Незадолго до старта Дуона познакомилась сего будущими спутниками. По большей части это были молодые люди. Многие из них еще не успели обзавестись семьей. Ей запомнился астронавигатор Никгд – крепкий парень, жизнерадостный и скромный, уже не раз отправлявшийся в дали космического пространства и благополучно оттуда возвращавшийся.
– Ваш муж, – сказал Никгд Дуоне, – надеется, что он встретится в космосе с разумными существами. Разумное желание, хотя чуточку наивное. Мне и моим друзьям удалось побывать на многих планетах, подобных нашей. Но везде мы встречались либо со слишком простыми формами жизни, либо со слишком сложными и все же не имеющими разума. Может быть, вашему мужу повезет больше, чем мне.
Он говорил не улыбаясь, но глаза его смеялись.
– Природа награждает разумом не все существа, которые она создает. Но все, что она создает, удивительно. Самое же удивительное на свете…
Он не докончил фразу. Его вызвали к командиру космолета. И Дуона так и не узнала, что Никгд считал
Полное ощущение разлуки с мужем пришло к Дуоне не сразу. Она была так полна им, его мыслями, его привычками, его пристрастиями, что ей казалось – большая часть его еще здесь, с ней. Но разве это было не так? Разве она не видела многие вещи его глазами? Разве она не научилась любить то, что любил он?
Планета Анеидау – маленький светлый шар, если глядеть на нее со стороны, – вращалась вокруг своего Солнца так же, как вращается уже миллионы лет. Но он мог видеть свою планету только на экране телевизионного устройства. И пока он мог видеть свою планету, он мог думать и о Дуоне. Планета напоминала о ней. Но что наступило потом, когда он уже не мог видеть свою планету даже на экране телевизионного устройства? Что наступило потом? Сведения были слишком лаконичны. Космос сообщал не о нем, а о всей экспедиции. Пока еще сообщал… Молчание пришло позже…
И вот когда оно пришло, это молчание, Дуона стала искать в своих мыслях и чувствах все, что оставил он ей.

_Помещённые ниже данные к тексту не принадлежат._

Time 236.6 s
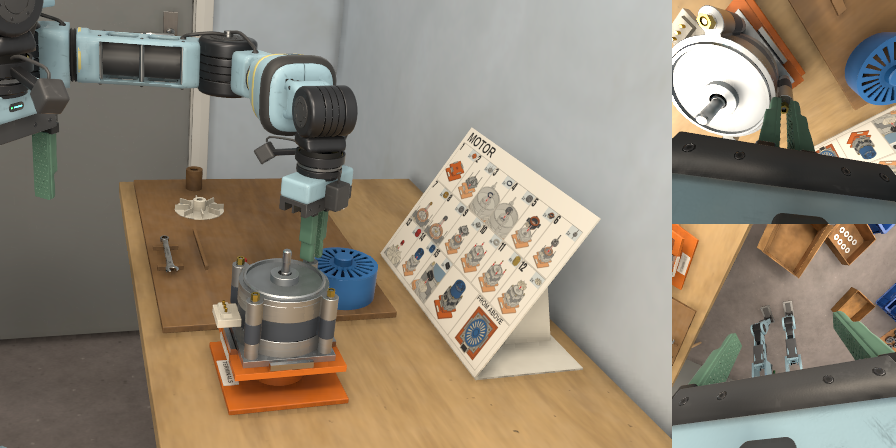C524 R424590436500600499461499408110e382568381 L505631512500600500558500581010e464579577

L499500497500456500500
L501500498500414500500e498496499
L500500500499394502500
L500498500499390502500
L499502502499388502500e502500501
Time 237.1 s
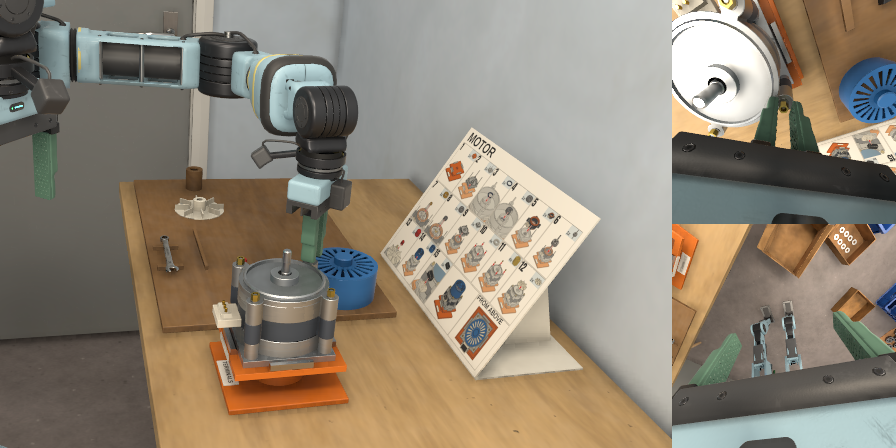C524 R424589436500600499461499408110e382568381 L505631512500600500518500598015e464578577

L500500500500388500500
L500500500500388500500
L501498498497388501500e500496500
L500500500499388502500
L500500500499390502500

Он оставил ей понимание всего того, что ее окружает. Это он говорил ей, показывая на зеленые ветви деревьев, на прозрачную глубину озерных вод, на людей, спешащих к своим делам, на дома и улицы, на лица и на выражения этих лиц:
– Мы живем, Дуона, в необыкновенное время. Эпоха подарила нам свое видение. Мы имеем возможность взглянуть на себя со стороны, на себя и на свою планету. Когда-то путник, оглядываясь, видел свет в окне своего дома. Скоро я увижу издали свою планету. И оттого, что нам дана эта возможность, все вещи становятся другими. Они одновременно и близко и далеко.
Он обнимал Дуону и, чувствуя ее живое, теплое тело, говорил:
– И ты тоже, дорогая, одновременно и далеко и близко.

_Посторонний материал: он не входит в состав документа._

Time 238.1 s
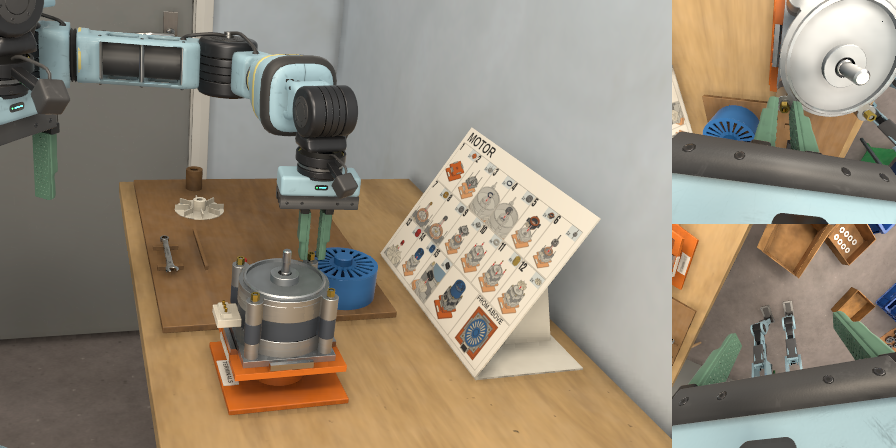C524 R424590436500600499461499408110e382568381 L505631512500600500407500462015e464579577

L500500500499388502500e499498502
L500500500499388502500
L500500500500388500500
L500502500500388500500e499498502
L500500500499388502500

– Далеко? Нет, не далеко. Я здесь, с тобой.
– Космические путешествия, власть безмерного пространства изменят наши чувства. «Близко» и «далеко» уже не будут разделены союзом «и». Между ними будет стоять тире, как в теории относительности «пространство тире время»… Они, эти два противоборствующих понятия, сольются в единство.
– Я не могу этого понять.
– Сделай усилие, и ты поймешь. Ничто не дается без усилия.

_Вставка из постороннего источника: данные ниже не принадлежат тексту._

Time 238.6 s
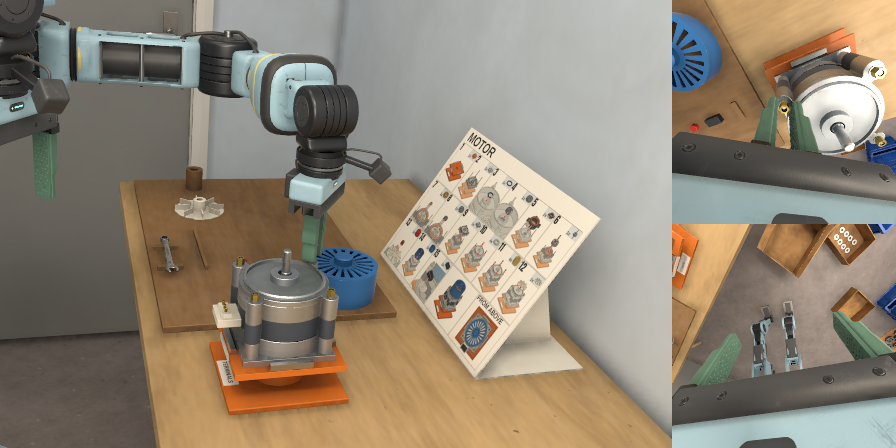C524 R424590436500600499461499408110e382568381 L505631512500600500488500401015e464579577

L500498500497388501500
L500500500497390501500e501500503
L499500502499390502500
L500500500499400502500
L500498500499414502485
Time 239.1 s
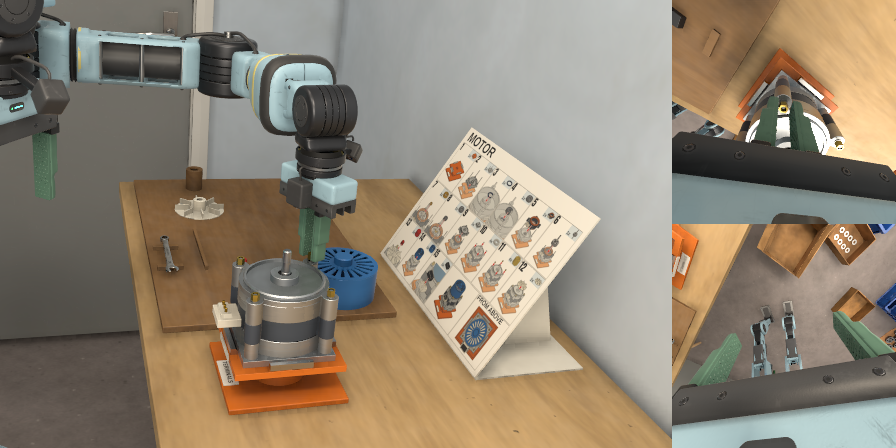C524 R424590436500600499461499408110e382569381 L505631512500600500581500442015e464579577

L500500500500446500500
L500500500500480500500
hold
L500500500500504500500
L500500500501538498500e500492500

Она сделала усилие и поняла. Он хотел приучить ее к долгой разлуке, ее и себя. И вот эта долгая разлука наступила. Годы шли, и Дуона ждала.
Тамарцев прочел вслух заключительную фразу и задумался. Мысль как вихрь вдруг выхватила его из привычной обстановки и перенесла в далекий воображаемый мир, в котором Дуона ждала своего мужа. Прошло сто тысяч лет с тех пор, как Путешественник высадился на Земле. И фотография его черепа лежала на письменном столе рядом с рукописью.
Тамарцев взглянул на фотографию. Сто тысяч лет на Земле и на той неизвестной планете, откуда он прилетел. Сто тысяч лет! Человеческому воображению трудно представить такой огромный отрезок времени. Оно текло не спеша, в его медлительных волнах сменялись бесчисленные поколения!
На днях вернулся из экспедиции Ветров. И в этот раз ему не удалось найти хотя бы какую-нибудь вещь, способную прояснить тайну этого удивительного черепа.
Ветров не унывал или делал вид, что не унывает. Что же ему оставалось делать, бедняге?